For years now, the Rock and Roll Hall of Fame has drawn criticism for a number of things -- snubbing important musicians, overlooking black artists, and not honoring enough women among them. Others have complained about a structural bias toward Baby Boomers: The most powerful figure in the selection of nominees may be Jann Wenner, founder of Rolling Stone.
There’s something odd about the hall’s very premise. Rock is a genre built on rebellion and short songs – many of them intimately connected to the moment in which they are first performed. Many of its greatest musicians and bands had brief, brilliant careers, or long ones with only a few years of heyday. Yet the Hall is about honoring the entire careers of musicians for ever and ever. All art forms create a canon somehow, and the Hall and its museum creates an economic boon for the city of Cleveland, which is hard not to feel good about. But those tensions that have been part of the Hall’s structure since the beginning looks as though they're causing the whole thing to crack. And the strangest thing about it all is that the chaos has been unleashed by someone who never really should have been part of a rock hall of fame to begin with: Steve “The Joker” Miller.
At his induction Friday he told reporters that “The whole process is unpleasant” and needs to be changed.
He was more specific in a conversation with David Browne of Rolling Stone:
Do you think about recording any new albums?
No. I don't think about it at all. There is no record business. I record a lot of things. There is no record business. There's no reason for me to spend any money producing stuff that a record company... All the people that were sitting in the front row tonight, like the guy that came from my record company, I wanted to pull him by his necktie and kick him in the nuts.

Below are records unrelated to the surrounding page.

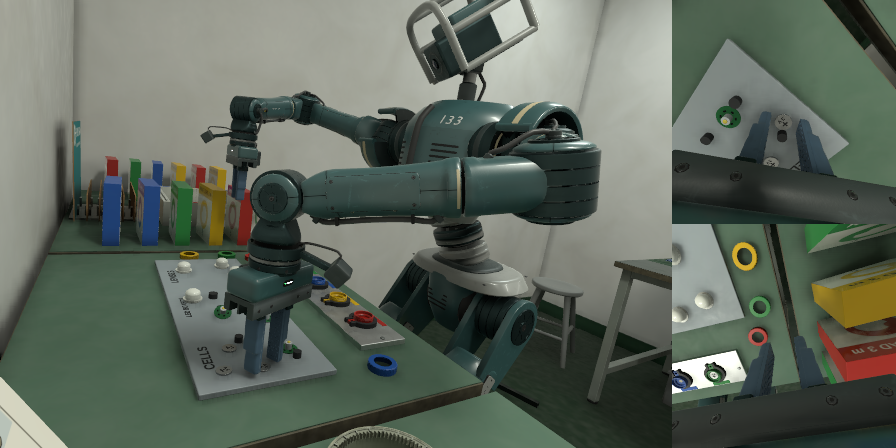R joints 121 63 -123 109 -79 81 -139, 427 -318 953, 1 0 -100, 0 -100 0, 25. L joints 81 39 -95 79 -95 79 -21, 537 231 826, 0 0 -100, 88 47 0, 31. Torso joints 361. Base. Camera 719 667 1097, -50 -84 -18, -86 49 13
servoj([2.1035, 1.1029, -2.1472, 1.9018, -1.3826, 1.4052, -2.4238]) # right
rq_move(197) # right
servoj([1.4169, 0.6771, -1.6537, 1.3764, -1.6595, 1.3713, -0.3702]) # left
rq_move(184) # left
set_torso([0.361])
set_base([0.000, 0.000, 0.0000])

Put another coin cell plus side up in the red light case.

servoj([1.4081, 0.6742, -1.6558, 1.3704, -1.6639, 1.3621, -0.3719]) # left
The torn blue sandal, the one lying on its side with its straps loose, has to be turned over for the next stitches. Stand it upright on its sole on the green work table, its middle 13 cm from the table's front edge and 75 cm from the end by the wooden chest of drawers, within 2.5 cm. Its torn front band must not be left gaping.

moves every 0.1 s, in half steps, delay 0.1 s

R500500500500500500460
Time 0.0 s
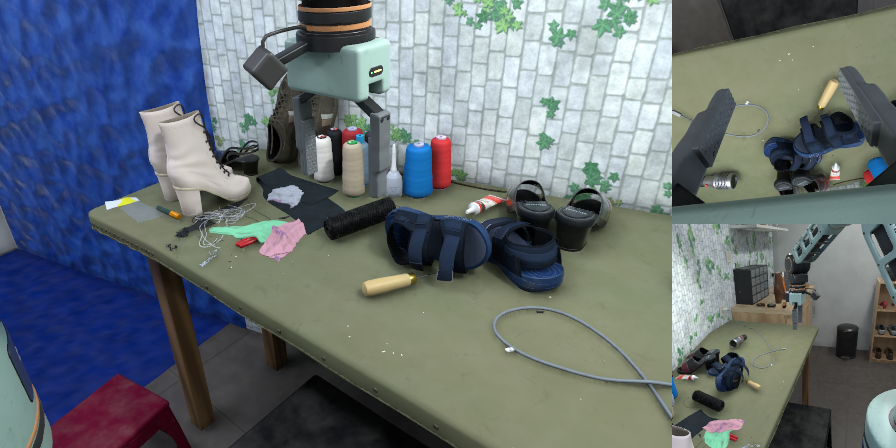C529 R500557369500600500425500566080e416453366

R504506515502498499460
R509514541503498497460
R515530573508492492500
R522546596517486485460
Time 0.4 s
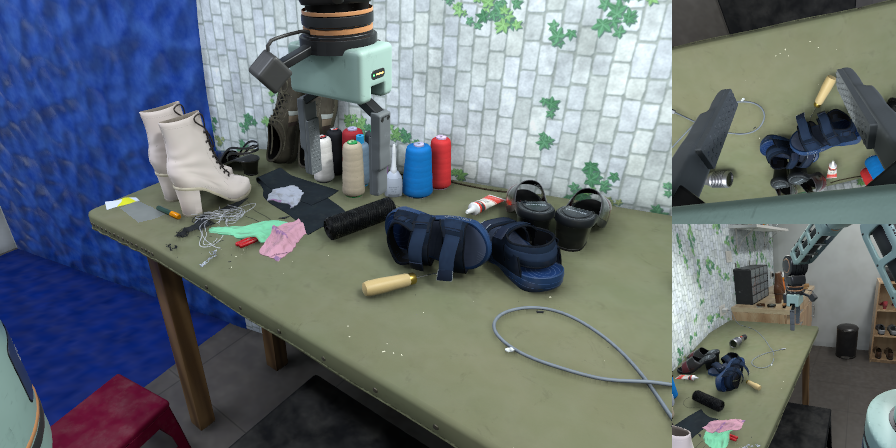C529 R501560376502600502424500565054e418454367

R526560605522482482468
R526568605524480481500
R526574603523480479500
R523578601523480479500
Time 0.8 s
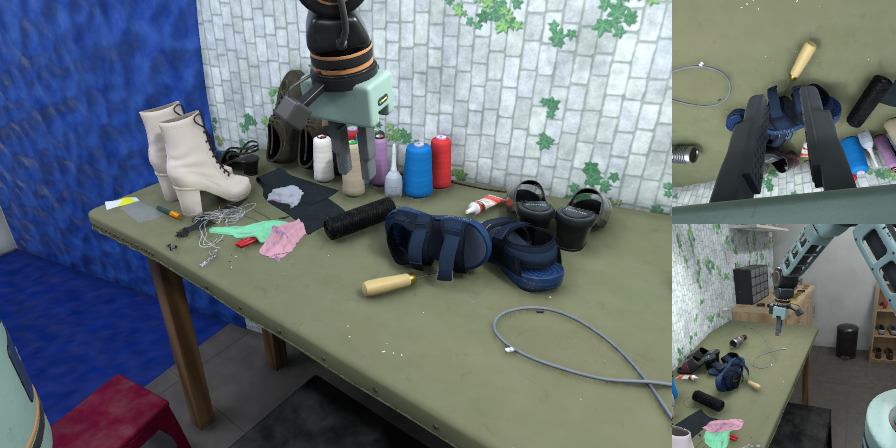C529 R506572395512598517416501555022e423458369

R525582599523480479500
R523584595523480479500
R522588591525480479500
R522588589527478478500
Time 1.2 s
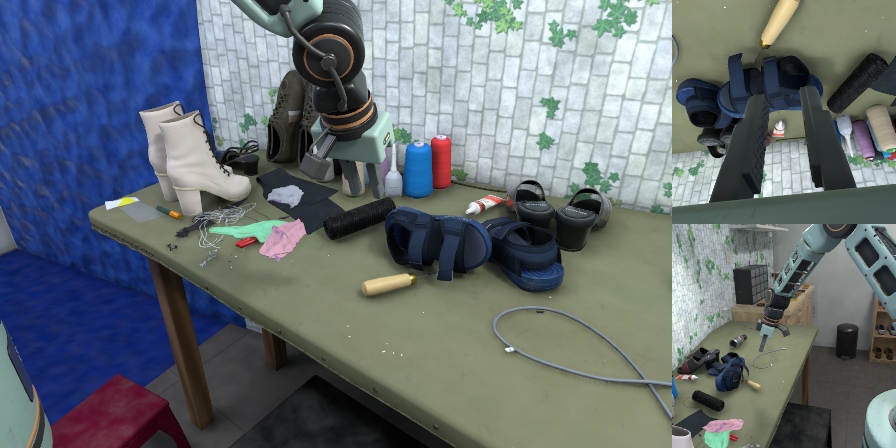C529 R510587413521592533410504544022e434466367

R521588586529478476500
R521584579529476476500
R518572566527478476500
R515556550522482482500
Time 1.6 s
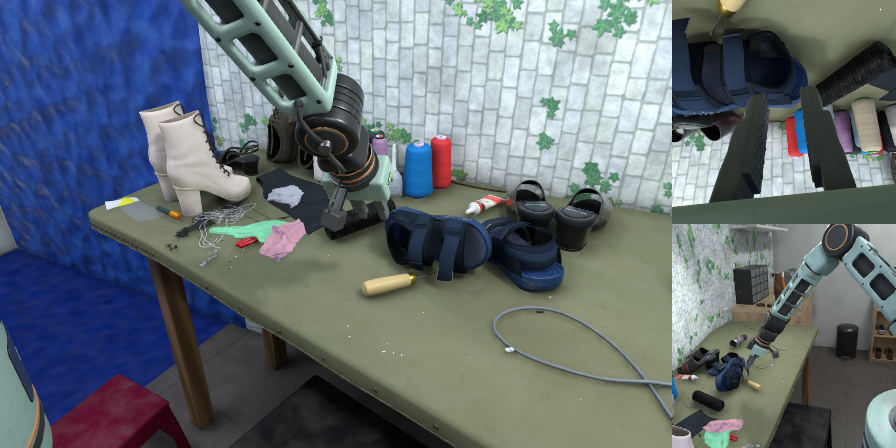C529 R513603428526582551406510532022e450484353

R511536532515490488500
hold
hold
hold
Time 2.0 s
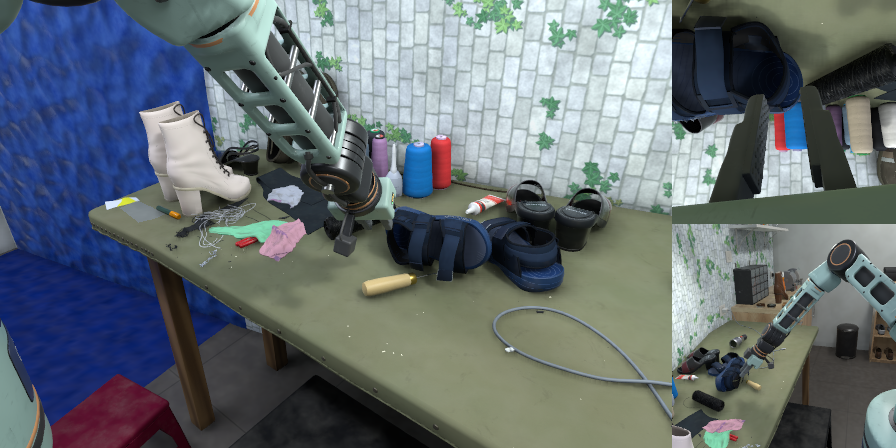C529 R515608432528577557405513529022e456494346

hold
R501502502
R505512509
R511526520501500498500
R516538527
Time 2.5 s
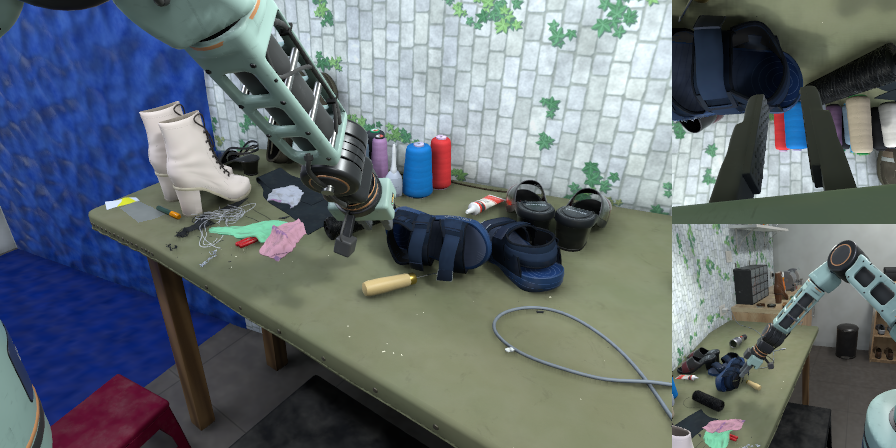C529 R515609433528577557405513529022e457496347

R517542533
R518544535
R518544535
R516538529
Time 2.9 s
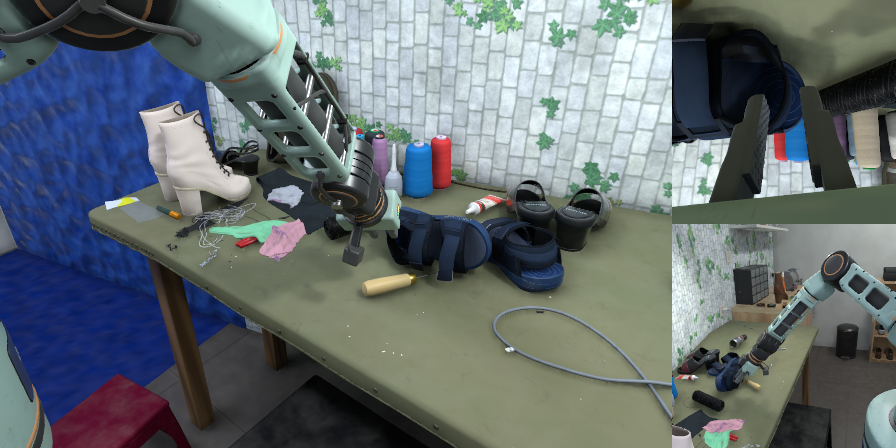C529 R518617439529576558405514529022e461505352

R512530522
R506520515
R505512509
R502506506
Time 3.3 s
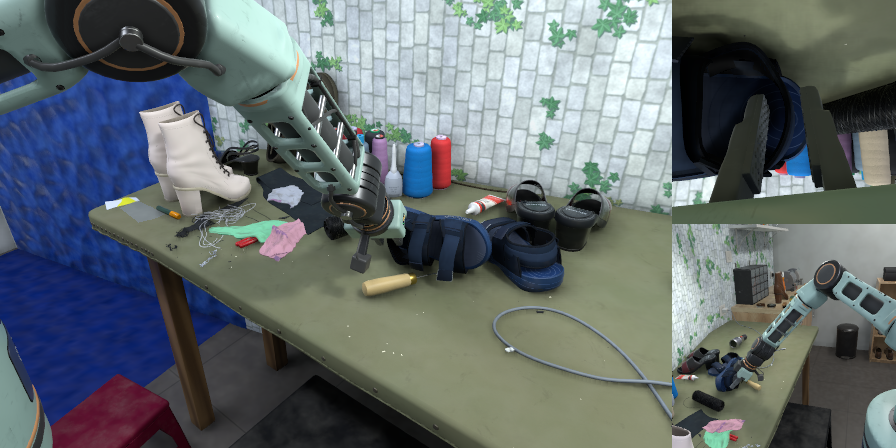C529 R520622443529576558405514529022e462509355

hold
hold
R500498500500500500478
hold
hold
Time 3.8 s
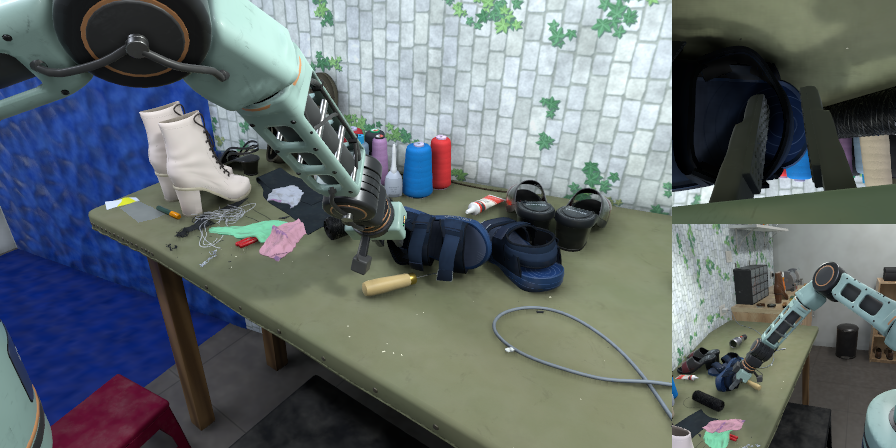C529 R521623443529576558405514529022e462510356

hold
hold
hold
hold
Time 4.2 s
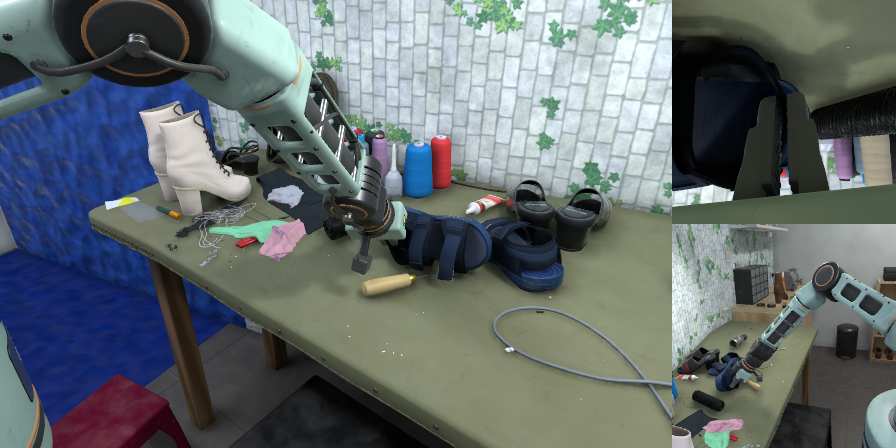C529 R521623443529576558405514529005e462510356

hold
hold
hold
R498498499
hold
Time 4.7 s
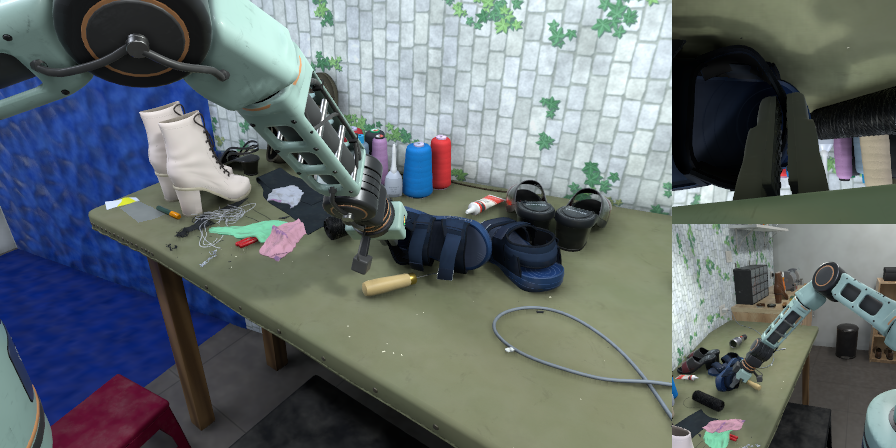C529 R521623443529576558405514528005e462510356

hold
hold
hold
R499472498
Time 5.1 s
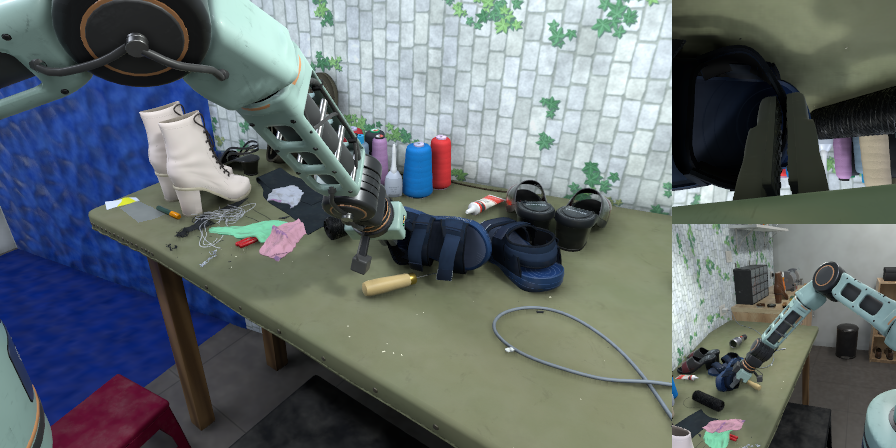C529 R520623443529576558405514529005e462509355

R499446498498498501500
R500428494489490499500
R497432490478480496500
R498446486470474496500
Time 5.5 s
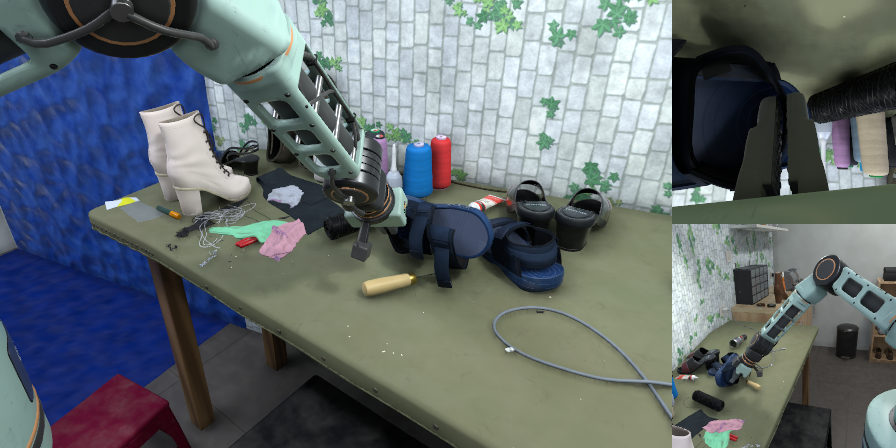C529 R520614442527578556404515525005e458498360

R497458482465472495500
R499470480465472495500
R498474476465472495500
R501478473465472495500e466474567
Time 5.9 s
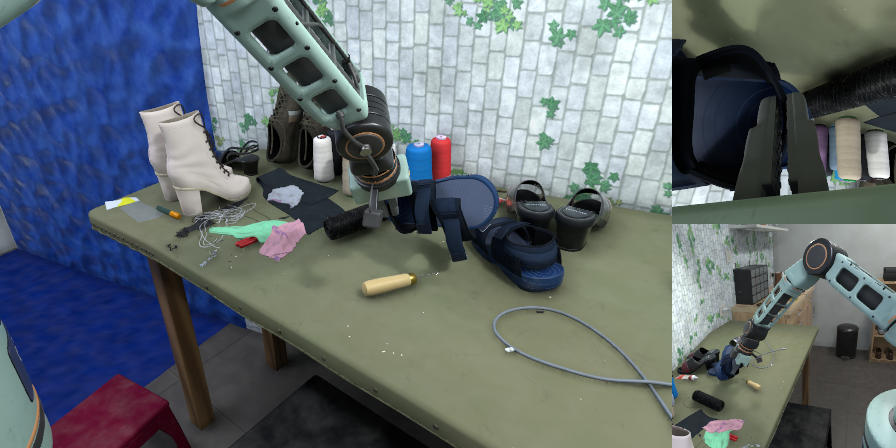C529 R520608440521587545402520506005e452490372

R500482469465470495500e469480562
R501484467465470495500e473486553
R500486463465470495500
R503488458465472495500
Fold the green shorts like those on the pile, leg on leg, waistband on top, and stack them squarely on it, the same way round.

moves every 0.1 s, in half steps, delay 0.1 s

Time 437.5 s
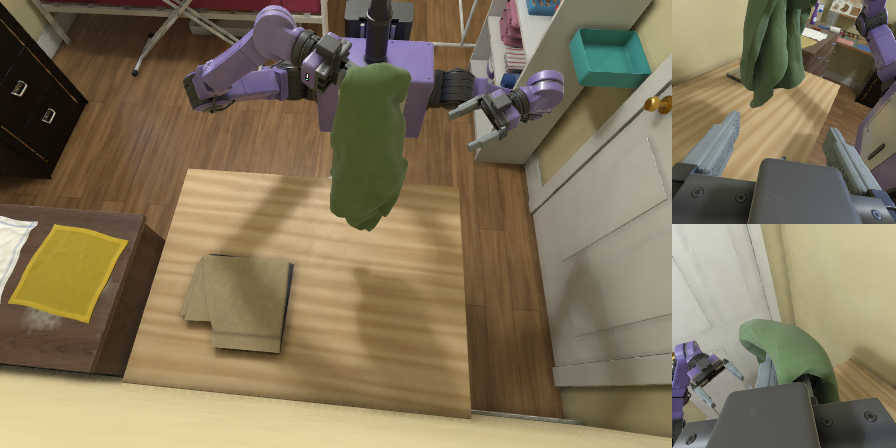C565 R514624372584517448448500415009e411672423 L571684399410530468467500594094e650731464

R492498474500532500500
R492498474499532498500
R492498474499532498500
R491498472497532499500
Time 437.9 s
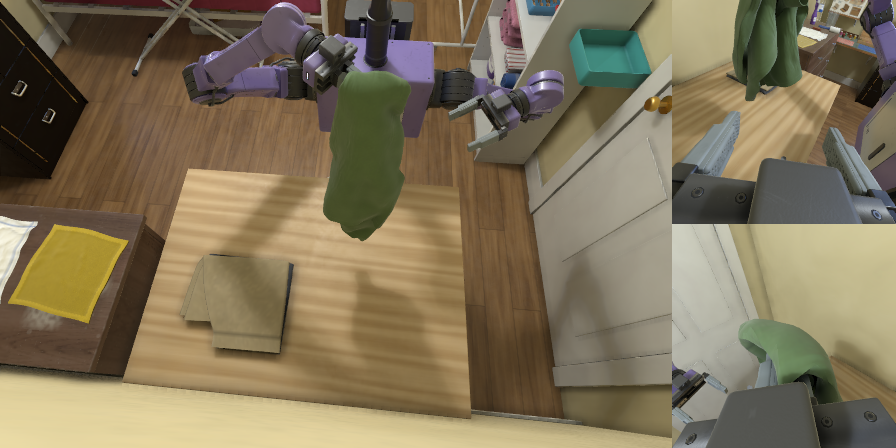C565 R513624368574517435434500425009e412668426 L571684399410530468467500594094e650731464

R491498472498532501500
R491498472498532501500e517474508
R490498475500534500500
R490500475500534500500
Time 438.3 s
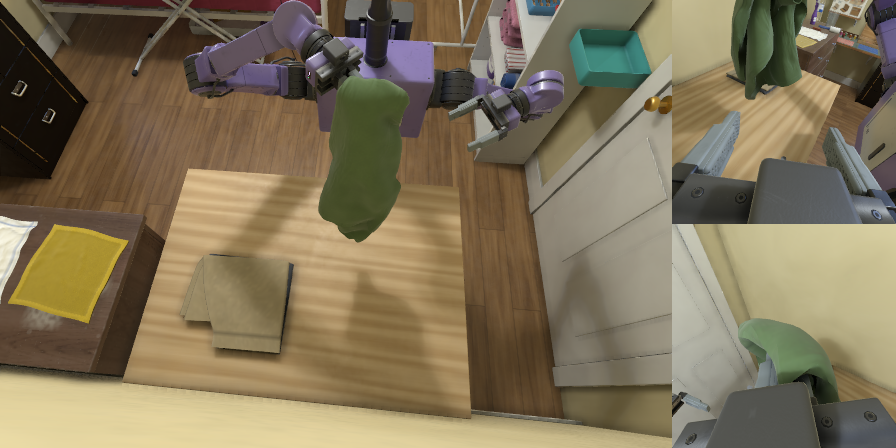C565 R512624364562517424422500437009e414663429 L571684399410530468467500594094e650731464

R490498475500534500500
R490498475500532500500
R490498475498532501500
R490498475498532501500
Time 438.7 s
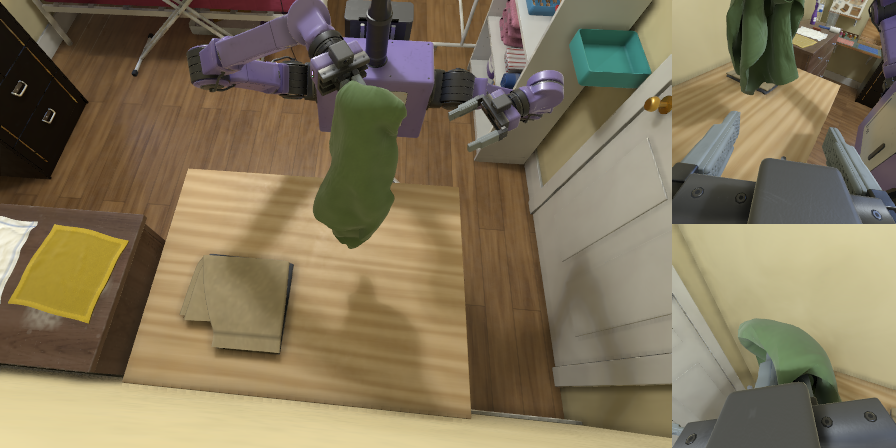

Yeah. He's made a billion dollars off my work over the last 50 years and the motherfucker just came over and introduced himself tonight. That cheery little thing. You know he won't do any contract work, he won't clean anything up, he won't get anything done.
This whole industry fucking sucks and this little get-together you guys have here is like a private boys' club and it's a bunch of jackasses and jerks and fucking gangsters and crooks who've fucking stolen everything from a fucking artist. Telling the artist to come out here and tap dance.
But it hasn’t stopped there. Dan Auerbach of the Black Keys, who inducted Miller into the hall, now says he regrets the whole thing and that he’s experienced “sleepless nights” for unleashing the wrath of the “Abacadabra” singer.
Meanwhile, Gene Simmons of Kiss and Ice Cube have been sparring over N.W.A.’s induction and the whole question of whether hip hop belongs there.
The premise of the Rock Hall of Fame -- which was founded in part by the great Atlantic Records president Ahmet Ertegun, and drew early support from Yoko Ono, Little Richard, and Chuck Berry – was that the whole rock world could be one big happy family. Induction was a way of honoring elders. All this sounds good. But at this point, the whole infrastructure seems to be breaking down, in part along generational and racial lines.
When Steve Miller is admitted to the Rock and Roll Hall of Fame, something is wrong. When Steve Miller disses the hall of fame and the music business itself, provoking cheers of support, something has busted for real. The hall will survive this, but its leadership needs to think about where it’s headed.